Database Fundamentals: SQL vs NoSQL and Their Business Impact
Database selection — or データベース selection, as it is discussed in Japanese tech due diligence — is not a question of “which tool is convenient.” It is a business decision that simultaneously determines scalability ceiling, infrastructure cost structure, and hiring market depth.
When a company says “we use PostgreSQL” or “we designed it with MongoDB,” that choice directly influences post-investment value-add difficulty and post-acquisition integration costs. The precision of technical due diligence depends on whether M&A professionals and VC investors can evaluate database selection with a structured framework.
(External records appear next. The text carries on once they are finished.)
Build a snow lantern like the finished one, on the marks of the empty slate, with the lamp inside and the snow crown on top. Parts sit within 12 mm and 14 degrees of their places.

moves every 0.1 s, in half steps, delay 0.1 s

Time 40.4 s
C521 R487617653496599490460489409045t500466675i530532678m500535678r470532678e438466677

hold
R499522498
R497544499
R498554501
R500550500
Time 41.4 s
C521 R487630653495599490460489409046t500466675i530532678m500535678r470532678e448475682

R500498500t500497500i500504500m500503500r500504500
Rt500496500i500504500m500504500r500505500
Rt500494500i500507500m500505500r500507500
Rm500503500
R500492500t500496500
This article clarifies the essential differences between SQL and NoSQL and provides the questions worth asking in investment and acquisition decisions.
What Is a Database: Beyond “an Organized Data Warehouse”
A database is a system that persistently stores data in a way that maintains consistency even when multiple applications and users access it simultaneously. The decisive difference from simple file storage lies in “concurrent access handling” and “guaranteed recovery after failures.”
Consider an e-commerce site where inventory shows “1 item left” and two users attempt to purchase simultaneously. A naive implementation that simply writes to files would allow both users to read “in stock” simultaneously and complete their purchases — resulting in overselling. Databases solve this problem through “transactions”: one operation completes before the other is allowed to proceed. This mutual exclusion is one of the core functions of a database.
SQL vs NoSQL: A Fundamental Difference in Design Philosophy
SQL Databases (Relational DB): Designed to “Preserve Integrity”
The design philosophy of SQL databases (RDB: Relational Database) is to guarantee data integrity as the top priority.
Data is managed in “tables” similar to spreadsheets — separate customer, order, and product tables linked through relationships (relations). This allows constraints to be enforced at the database level: “every order must have a customer,” “every invoice must link to an order.”
The governing design standard is “ACID properties”:
- Atomicity: A transaction is either entirely successful or entirely fails. No “debit succeeded, credit failed” scenario in bank transfers.
- Consistency: Data is not contradictory before and after processing.
- Isolation: Concurrent transactions do not interfere with each other.
- Durability: Committed data is not lost after failures.
This strictness is a strength, but it comes at a cost. Guaranteeing ACID properties requires many checks at write time. As data volume grows, load increases on a single server. There is a ceiling to what vertical scaling (upgrading server specs) can handle, and horizontal scaling (adding more servers) is difficult with this architecture.
NoSQL Databases: Designed to “Prioritize Scale”
NoSQL databases emerged in the late 2000s from problems faced by Google and Amazon: “It’s impossible to fit hundreds of millions of users’ data on one server. Let’s sacrifice some consistency in exchange for making distribution across multiple servers easier.”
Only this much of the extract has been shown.